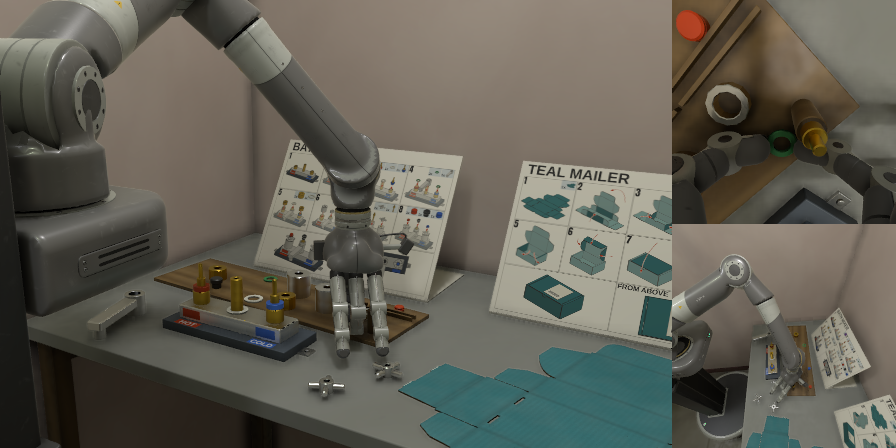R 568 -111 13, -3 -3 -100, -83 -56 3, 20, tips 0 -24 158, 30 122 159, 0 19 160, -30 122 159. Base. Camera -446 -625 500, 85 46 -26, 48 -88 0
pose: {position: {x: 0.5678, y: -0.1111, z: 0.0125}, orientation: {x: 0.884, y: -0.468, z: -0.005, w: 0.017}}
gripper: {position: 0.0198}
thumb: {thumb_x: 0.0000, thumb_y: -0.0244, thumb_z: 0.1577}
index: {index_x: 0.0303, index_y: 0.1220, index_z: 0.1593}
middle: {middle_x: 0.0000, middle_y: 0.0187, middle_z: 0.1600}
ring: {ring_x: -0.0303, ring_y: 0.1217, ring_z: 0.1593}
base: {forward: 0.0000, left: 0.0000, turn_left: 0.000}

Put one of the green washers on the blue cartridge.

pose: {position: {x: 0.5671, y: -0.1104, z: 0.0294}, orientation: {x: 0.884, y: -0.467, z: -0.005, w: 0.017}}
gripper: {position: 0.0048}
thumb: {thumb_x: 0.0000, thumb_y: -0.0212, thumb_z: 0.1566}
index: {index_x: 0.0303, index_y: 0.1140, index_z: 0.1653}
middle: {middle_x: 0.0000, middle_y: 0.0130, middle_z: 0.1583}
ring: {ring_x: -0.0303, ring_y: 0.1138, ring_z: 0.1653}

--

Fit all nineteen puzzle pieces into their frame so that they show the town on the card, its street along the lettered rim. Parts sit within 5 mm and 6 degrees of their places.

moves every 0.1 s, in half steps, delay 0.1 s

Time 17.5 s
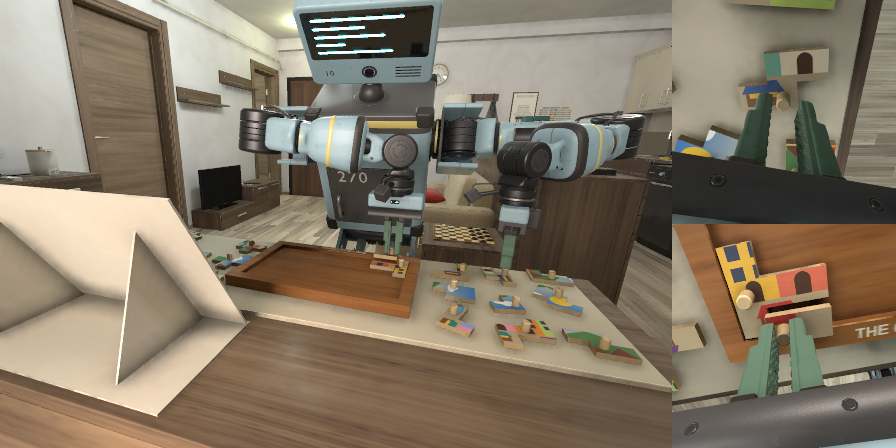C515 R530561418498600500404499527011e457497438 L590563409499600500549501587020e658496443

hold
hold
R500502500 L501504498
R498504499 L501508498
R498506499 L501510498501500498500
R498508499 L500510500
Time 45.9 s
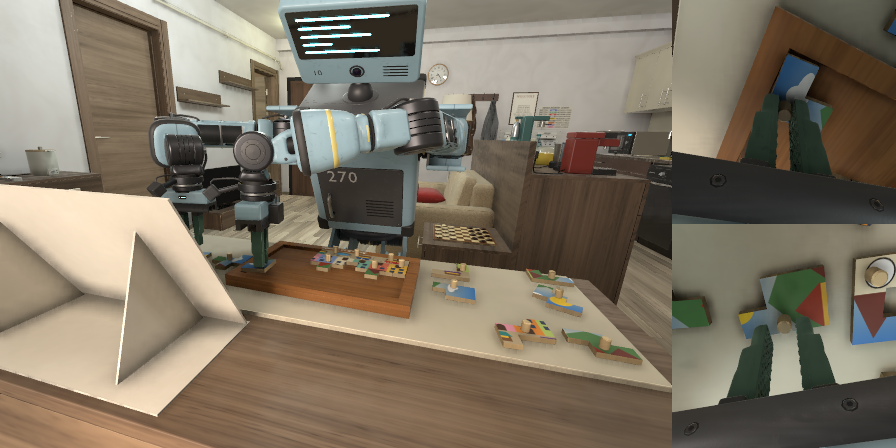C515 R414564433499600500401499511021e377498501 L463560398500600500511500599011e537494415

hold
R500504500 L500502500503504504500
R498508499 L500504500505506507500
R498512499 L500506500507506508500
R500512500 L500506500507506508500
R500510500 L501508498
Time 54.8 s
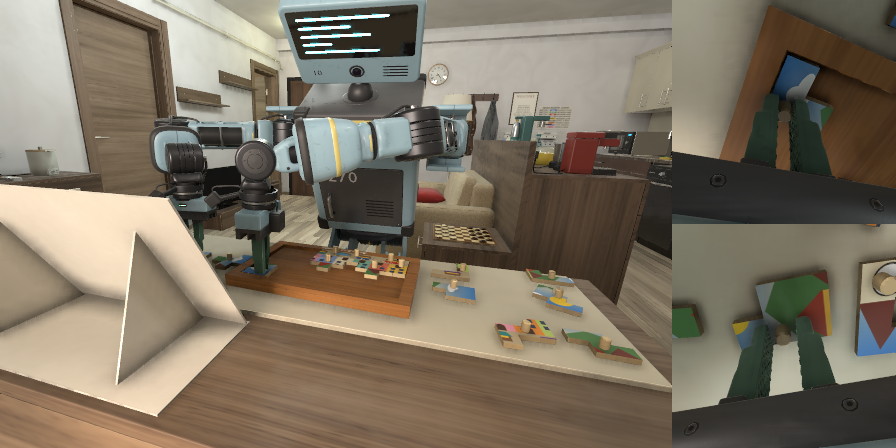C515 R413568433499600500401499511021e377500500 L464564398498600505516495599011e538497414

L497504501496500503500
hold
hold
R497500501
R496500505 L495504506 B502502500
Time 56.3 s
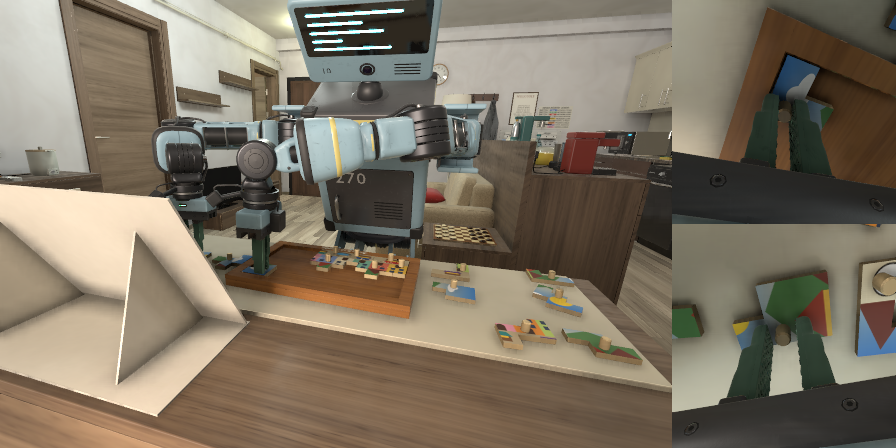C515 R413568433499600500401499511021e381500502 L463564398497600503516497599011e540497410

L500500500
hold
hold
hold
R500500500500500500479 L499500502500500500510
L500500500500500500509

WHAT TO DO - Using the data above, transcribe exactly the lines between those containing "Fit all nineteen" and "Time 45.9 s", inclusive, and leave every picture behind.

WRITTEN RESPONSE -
Fit all nineteen puzzle pieces into their frame so that they show the town on the card, its street along the lettered rim. Parts sit within 5 mm and 6 degrees of their places.

moves every 0.1 s, in half steps, delay 0.1 s

Time 17.5 s
C515 R530561418498600500404499527011e457497438 L590563409499600500549501587020e658496443

hold
hold
R500502500 L501504498
R498504499 L501508498
R498506499 L501510498501500498500
R498508499 L500510500
Time 45.9 s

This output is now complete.